In Styrene’s hands, the famous verse of “Oh Bondage”—”Bind me, tie, me chain me to the wall/I wanna be a slave to you all!”—sounds as much like an invitation as it does a sarcastic critique. And her analysis of capitalism—”I live off you/And you live off me/And the whole world lives off of everybody/See we gotta be exploited”—is delivered with a celebratory vigor that belies its strident anger.

“I think the message was different lyrically because I was writing about things that at the time were a bit futuristic,” Styrene told Unterberger. (The album cover depicted the five band members trapped in giant test tubes.) “Like ‘Genetic Engineering’ was just something that was sparked off by me reading an article about genetics in Time magazine. Now it’s a real thing, isn’t it?”

Indeed it is, and so is the anti-corporatization movement that Styrene seemed to predict. “My mind is like a plastic bag/That corresponds to all those ads,” she sings. “It sucks up all the rubbish/That is fed in through my ear.”

Lyrics such as these are backed by brilliantly minimal pop hooks and propelled by a simple but accomplished rhythm section and Airport’s restrained yet potent buzzsaw guitar. When it came time to record, Logic (who was even younger than Styrene) was jettisoned in favor of more adept session players; Styrene has said she had a tendency to play all over the lyrics.

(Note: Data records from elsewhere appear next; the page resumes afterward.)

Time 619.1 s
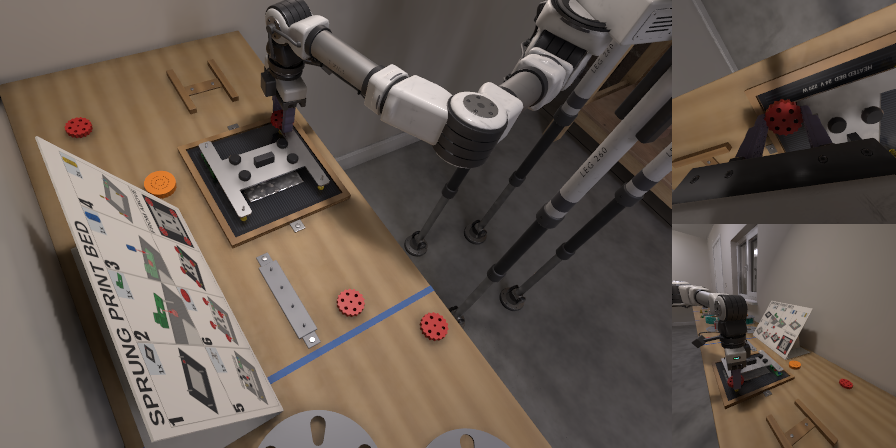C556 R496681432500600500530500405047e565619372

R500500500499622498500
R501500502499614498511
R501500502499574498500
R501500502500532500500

It was a wise move, because the occasional bursts of sax are what makes the album really special, underscoring the melodies, and drawing a line that connects the classic rock ’n’ roll of the early ’50s with the so-called No Wave/free-jazz noise movement of the ’80s and beyond.

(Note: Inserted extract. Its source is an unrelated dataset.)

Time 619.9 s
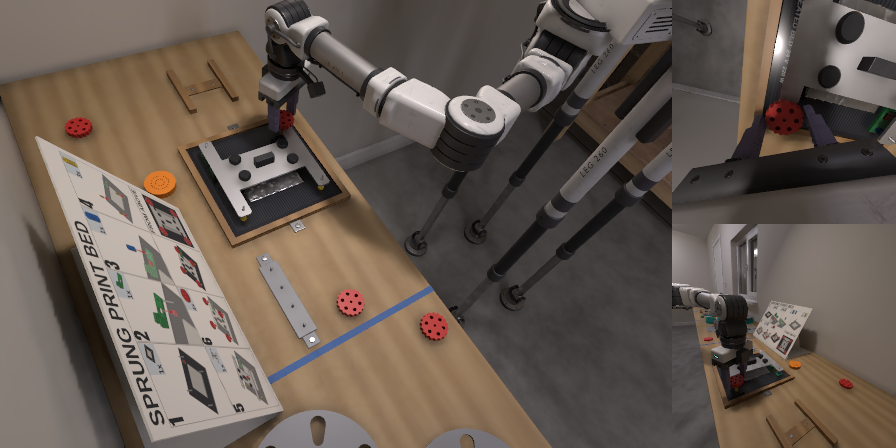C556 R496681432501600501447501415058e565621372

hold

At the same time, Styrene provides a link between rock’s female pioneers and the riot girls of the present. “People said, ‘Oh, you sing just like Poly Styrene,’” said Kathleen Hanna of Bikini Kill. “And I was like, ‘Yeah, great!’ A lot of girls had never heard of Poly Styrene; maybe they’ll hear me and then buy an X-Ray Spex record.”

Unfortunately, “Germfree Adolescents” was never officially issued in the U.S. until a Caroline Records reissue in 1992. “It came to a point where it was just like quit while you’re ahead, or go down,” Styrene said, and X-Ray Spex broke up shortly after the album’s release. The singer went on to become a Hare Krishna, and she believes that hurt her with a close-minded music industry. “I was blacklisted… It was just considered unhip,” she said, though she’d eventually provided Krishna chants to recordings by the Dream Academy and Culture Club.

In 1980, Styrene released a solo album called “Translucence” with a cool, cocktail-jazz vibe, and in 1996, X-Ray Spex reunited for a respectable effort called “Conscious Consumer” that pretty much found it picking up where it had left off (but with a more adept Logic now back on sax). Still, nothing beats the focused assault of the 16 tracks on “Germfree Adolescents.” It remains an essential soundtrack for a revolution that is still very much alive. Call it fight songs for the barricades—and turn it up loud.